Листницкий откозырял, направился к транспорту, вслед ему каркал сердитый доктор:
— Проиграем войну, сотник! Японцам проиграли и не поумнели. Шапками закидаем, так что уж там… — и пошел по путям, перешагивая лужицы, задернутые нефтяными радужными блестками, сокрушенно мотая головой.

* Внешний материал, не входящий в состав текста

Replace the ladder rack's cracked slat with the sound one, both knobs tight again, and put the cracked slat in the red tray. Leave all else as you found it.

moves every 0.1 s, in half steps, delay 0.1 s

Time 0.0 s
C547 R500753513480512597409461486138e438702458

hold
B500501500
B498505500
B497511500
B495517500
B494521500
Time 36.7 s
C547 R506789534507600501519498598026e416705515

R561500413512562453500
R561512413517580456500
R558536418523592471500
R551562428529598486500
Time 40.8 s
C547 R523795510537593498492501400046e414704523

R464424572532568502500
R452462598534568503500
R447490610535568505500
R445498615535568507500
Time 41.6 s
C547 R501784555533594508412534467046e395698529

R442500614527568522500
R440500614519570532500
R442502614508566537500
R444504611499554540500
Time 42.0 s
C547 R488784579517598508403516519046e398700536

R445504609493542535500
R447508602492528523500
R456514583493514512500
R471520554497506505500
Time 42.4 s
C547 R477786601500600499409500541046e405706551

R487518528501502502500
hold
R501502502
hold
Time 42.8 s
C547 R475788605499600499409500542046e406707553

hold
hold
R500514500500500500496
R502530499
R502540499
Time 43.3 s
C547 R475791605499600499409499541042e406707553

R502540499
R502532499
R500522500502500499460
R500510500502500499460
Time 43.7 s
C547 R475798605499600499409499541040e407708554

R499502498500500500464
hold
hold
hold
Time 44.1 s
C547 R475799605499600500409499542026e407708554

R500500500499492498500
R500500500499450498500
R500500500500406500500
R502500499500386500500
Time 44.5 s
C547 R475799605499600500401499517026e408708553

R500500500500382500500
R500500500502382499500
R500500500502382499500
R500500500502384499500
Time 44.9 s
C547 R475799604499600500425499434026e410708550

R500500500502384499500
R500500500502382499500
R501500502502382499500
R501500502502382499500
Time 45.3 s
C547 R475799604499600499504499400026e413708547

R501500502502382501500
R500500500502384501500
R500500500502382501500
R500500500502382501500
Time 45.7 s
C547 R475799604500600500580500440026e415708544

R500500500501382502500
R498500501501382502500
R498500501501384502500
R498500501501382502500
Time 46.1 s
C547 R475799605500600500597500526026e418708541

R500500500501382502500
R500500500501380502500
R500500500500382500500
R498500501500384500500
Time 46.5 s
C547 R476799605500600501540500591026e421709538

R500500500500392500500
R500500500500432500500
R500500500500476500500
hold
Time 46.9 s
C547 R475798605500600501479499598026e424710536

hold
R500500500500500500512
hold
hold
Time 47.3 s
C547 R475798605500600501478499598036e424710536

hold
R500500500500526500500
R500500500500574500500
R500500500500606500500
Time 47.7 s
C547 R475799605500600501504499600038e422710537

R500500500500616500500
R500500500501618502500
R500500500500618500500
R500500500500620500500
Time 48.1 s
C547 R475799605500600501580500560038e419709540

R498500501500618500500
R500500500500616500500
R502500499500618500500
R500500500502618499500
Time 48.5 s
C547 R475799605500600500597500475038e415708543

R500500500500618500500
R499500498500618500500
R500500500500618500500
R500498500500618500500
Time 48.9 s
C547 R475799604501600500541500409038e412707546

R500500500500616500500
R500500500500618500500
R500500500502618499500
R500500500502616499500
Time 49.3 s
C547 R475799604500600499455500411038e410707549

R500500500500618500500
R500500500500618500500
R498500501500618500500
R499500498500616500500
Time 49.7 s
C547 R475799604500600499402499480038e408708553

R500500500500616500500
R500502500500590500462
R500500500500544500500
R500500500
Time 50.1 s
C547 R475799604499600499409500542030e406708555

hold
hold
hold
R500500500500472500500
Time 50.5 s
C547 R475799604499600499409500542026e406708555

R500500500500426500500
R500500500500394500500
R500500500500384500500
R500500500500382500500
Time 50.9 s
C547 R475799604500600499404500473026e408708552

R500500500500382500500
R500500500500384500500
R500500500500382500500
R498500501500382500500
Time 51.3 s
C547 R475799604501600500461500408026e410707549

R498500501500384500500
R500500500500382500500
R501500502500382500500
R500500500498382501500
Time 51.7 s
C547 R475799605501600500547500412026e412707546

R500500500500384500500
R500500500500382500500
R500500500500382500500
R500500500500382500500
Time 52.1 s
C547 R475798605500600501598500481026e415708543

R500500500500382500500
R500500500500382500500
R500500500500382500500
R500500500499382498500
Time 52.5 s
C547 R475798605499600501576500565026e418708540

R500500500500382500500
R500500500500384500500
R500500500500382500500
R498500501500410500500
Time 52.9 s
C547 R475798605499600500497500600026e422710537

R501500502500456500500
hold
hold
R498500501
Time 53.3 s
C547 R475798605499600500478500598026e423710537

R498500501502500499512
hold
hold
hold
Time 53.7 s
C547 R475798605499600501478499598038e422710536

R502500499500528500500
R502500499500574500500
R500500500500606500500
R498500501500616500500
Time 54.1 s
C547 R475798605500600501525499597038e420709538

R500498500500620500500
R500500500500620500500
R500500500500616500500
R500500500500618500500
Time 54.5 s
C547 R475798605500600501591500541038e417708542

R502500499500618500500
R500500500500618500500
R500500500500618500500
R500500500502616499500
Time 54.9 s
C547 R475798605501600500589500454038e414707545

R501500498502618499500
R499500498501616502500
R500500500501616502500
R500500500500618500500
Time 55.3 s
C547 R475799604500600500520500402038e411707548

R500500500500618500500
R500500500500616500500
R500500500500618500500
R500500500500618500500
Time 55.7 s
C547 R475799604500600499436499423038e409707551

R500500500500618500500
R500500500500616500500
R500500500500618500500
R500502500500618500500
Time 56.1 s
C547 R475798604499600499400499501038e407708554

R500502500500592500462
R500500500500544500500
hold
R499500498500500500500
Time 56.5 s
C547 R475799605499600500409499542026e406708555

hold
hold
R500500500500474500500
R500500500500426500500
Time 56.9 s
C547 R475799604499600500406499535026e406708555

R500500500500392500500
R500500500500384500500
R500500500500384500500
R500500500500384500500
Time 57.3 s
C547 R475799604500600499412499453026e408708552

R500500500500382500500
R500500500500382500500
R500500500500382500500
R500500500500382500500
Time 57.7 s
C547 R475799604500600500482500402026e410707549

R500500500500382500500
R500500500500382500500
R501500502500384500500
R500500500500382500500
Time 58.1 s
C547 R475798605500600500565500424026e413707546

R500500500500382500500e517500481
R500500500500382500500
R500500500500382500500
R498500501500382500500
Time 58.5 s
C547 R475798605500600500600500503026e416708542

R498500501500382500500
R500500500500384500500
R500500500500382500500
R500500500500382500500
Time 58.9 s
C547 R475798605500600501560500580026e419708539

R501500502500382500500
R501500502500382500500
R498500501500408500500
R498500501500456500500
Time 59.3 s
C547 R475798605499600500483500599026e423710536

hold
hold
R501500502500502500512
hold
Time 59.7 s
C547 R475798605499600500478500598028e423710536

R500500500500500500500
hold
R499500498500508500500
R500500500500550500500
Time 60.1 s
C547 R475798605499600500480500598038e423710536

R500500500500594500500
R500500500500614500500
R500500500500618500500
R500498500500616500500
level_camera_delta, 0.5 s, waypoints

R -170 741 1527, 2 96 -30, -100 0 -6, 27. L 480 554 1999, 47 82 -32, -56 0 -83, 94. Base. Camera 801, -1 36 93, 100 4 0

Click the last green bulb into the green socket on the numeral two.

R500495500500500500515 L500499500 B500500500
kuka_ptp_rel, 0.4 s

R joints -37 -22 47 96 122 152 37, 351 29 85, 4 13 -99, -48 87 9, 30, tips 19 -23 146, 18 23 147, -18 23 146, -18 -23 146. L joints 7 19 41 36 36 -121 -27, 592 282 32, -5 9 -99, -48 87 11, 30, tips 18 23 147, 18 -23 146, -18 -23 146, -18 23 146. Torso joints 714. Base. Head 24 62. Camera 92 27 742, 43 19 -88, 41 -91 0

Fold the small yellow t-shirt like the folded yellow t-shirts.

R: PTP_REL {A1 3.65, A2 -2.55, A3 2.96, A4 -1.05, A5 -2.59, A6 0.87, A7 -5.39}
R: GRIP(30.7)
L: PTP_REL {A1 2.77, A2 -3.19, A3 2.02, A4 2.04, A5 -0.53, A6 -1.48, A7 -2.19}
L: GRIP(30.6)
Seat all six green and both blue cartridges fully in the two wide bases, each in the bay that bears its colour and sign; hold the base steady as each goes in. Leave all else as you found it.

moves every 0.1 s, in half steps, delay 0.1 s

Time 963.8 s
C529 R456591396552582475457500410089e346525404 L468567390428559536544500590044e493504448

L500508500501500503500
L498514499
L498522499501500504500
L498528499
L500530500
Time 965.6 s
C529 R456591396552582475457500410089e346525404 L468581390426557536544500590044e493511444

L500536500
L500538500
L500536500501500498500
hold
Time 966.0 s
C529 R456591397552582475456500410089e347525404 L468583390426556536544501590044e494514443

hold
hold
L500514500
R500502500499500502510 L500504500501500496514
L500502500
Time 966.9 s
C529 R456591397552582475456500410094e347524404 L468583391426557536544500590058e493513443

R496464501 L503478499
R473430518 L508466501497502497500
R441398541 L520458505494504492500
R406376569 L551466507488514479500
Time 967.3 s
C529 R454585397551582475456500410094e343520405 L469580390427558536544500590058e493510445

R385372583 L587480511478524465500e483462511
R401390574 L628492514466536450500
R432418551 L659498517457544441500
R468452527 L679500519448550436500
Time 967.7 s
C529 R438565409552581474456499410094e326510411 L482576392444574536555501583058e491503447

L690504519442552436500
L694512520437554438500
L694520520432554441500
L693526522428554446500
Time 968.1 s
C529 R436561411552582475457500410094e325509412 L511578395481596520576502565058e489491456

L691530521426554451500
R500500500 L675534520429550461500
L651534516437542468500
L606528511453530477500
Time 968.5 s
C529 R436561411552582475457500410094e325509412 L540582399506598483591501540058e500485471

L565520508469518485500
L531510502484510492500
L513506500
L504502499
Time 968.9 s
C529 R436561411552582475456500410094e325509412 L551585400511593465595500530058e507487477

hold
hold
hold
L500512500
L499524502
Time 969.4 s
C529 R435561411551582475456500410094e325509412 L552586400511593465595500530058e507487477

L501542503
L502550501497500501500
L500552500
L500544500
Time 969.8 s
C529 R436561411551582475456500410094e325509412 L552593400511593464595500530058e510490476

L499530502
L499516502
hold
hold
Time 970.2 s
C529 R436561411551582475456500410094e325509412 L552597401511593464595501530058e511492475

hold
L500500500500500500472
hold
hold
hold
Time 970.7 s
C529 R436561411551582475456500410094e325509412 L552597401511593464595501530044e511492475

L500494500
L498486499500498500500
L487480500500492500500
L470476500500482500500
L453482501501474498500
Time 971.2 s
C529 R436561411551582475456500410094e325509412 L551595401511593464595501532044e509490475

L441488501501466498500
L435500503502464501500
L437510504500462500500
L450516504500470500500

Смеркалось, когда лазарет подъехал к Березнягам. Желтую щетину жнивья перебирал ветер. На западе корячились, громоздясь, тучи. Вверху фиолетово чернели, чуть ниже утрачивали чудовищную свою окраску и, меняя тона, лили на тусклую ряднину неба нежно-сиреневые дымчатые отсветы; в средине вся эта бесформенная громада, набитая как крыги в ледоход на заторе, рассачивалась, и в пролом неослабно струился апельсинного цвета поток закатных лучей. Он расходился брызжущим веером, преломляясь и пылясь, вонзался отвесно, а ниже пролома неописуемо сплетался в вакханальный спектр красок.
У придорожной канавы лежала пристреленная рыжая лошадь. Задняя нога ее, дико задранная кверху, блестела полустертой подковой. Листницкий, подпрыгивая на двуколке, разглядывал лошадиный труп. Ехавший с ним санитар пояснил, сплевывая на вздувшийся живот лошади:
— Зерна обожралась… объелась, — поправил он, взглянув на сотника; хотел еще раз сплюнуть, но слюну проглотил из вежливости, вытер губы рукавом гимнастерки. — Издохла — а убрать не надо… У германцев, у тех не по-нашему.
— А ты почем знаешь? — беспричинно злобно спросил Листницкий и в этот момент так же беспричинно и остро возненавидел равнодушное, с оттенком превосходства и презрения, лицо санитара. Оно было серовато, скучно, как сентябрьское поле в жнивье; ничем не отличалось от тысячи других мужицко-солдатских лиц, тех, которые встречал и догонял сотник на пути от Петрограда к фронту. Все они казались какими-то вылинявшими, тупое застыло в серых, голубых, зеленоватых и иных глазах, и крепко напоминали хожалые, давнишнего чекана медные монеты.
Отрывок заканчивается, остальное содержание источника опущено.